In addition to the helpful mathematical functions, length
solves an otherwise tough puzzle: How do you figure out how long a string is within a shell script?
Knowing this function, it’s a straightforward process to find out which login accounts have a login name that exceeds the standard eight-character limit of Unix:
$ cat longname
#!/bin/sh
# longname - scan all login names in /etc/passwd, output any that
# are longer than 8 chars
maxlength=8
for login in ‘cut -d: -f1 /etc/passwd‘
do
if [ ‘expr length $login‘ -gt $maxlength ]
then
echo Warning: login $login exceeds $maxlength character max.
fi
done
exit 0
On a system that’s well organized, there shouldn’t be any problems reported at all. However, one of the systems I use, a FreeBSD box, reports the following:
$ ./longname
Warning: login postmaster exceeds 8 character max.
Something worth fixing.>2 Notice also that the use of maxlength
to define the value 8
in one place really clarifies the logic of the script, and also makes it easier if in fact only seven characters were recognized.

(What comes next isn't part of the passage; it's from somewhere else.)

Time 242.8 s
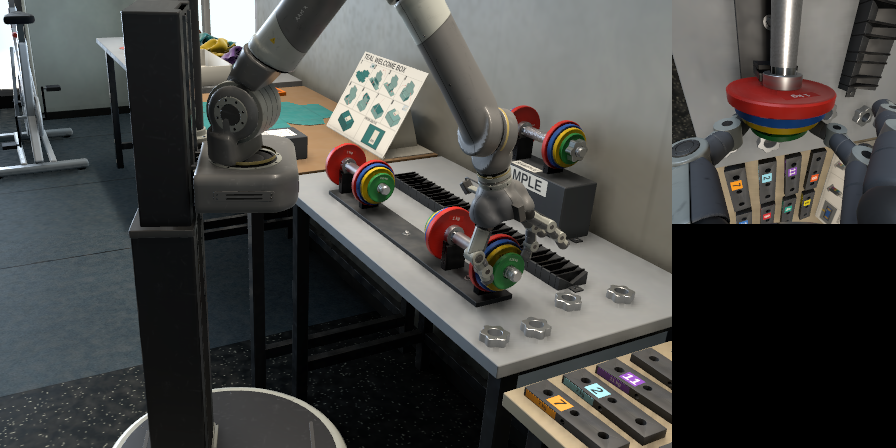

2Or not—all this means is that postmast, postmaste, and postmaster are all synonymous, because only the first eight characters of the login are checked. Not a huge crisis, unless you forgot and tried to create postmaster2 and postmaster3 as separate accounts.
We can spend quite a bit of time on shell script programming, as you are starting to suspect. Not only is it helpful, it’s just very interesting, and one of my favorite parts of writing this book is creating these nifty little example shell scripts. You could, for example, check out Sriranga Veeraraghavan’s Sams Teach Yourself Shell Programming in 24 Hours, but we’ll go faster than that here and see how it goes!

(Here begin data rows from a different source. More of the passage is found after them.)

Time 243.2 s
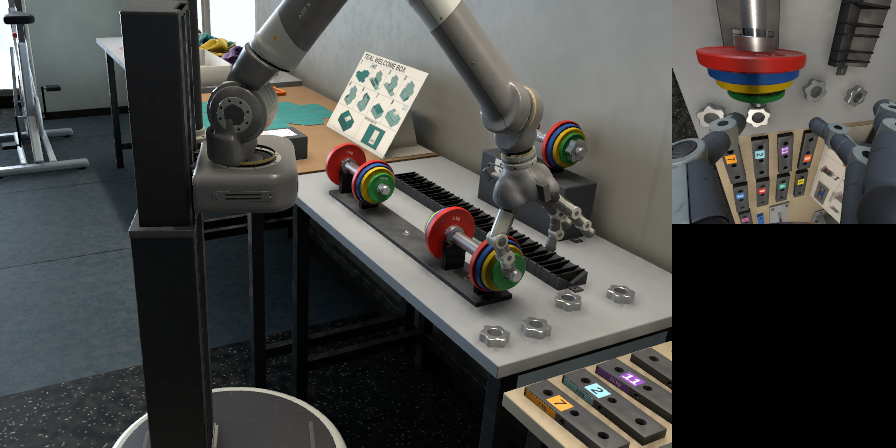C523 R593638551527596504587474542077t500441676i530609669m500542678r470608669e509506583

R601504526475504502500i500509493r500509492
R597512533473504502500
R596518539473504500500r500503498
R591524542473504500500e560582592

It’s just about impossible to demonstrate one feature of shell script programming without delving into others along the way, so you have already seen a number of examples of both conditional statements (if-then
) and looping mechanisms.
Because there are so many different ways to build complex conditional statements, and because loops are so essential to smart shell script programming, it’s quite helpful to examine them in closer detail. Finally, this section will also briefly introduce shell functions.

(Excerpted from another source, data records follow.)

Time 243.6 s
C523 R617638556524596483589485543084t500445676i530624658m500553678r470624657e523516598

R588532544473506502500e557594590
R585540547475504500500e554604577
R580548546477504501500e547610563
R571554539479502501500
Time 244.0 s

It is certainly possible to have useful shell scripts that move in a linear fashion through a set of steps without any conditional tests or loops needed, but it’s unlikely. Almost every helpful script at least checks to ensure the starting parameters are valid. Let’s see how it’s done.
1. To start, let’s back up a bit and realize that there’s a problem with the version of countfiles
shown earlier. To wit: What happens if we specify a pattern that doesn’t have any matches?
$ ./countfiles linda
files, with lines, match pattern linda
for an average of / lines per file.
Ugh. Not too good. What’s happened is, because there were no matches, all the conditional variables were blank (undefined), and the final expr
ended up seeing the command
expr /
so it (logically) returned the /
as its result.
To fix this, we’ll want to add a conditional test prior to emitting the summary information. This can be done by changing the output lines to wrap them in a test:
if [ $count -eq 0 ] ; then
echo ″No files found that match pattern $pattern″
else
echo ″$count files, with $totalines lines, match pattern $pattern″
echo ″for an average of ‘expr $totalines / $count‘ lines per file.″
fi
Seem correct? Let’s test it:
$ ./countfiles linda
./countfiles: [: -eq: unary operator expected
files, with lines, match pattern linda
for an average of / lines per file.
$
A classic shell scripting error! The count
variable isn’t defined, so the test $count -eq 0
ends up being -eq 0
, and the conditional test function thinks it’s an error.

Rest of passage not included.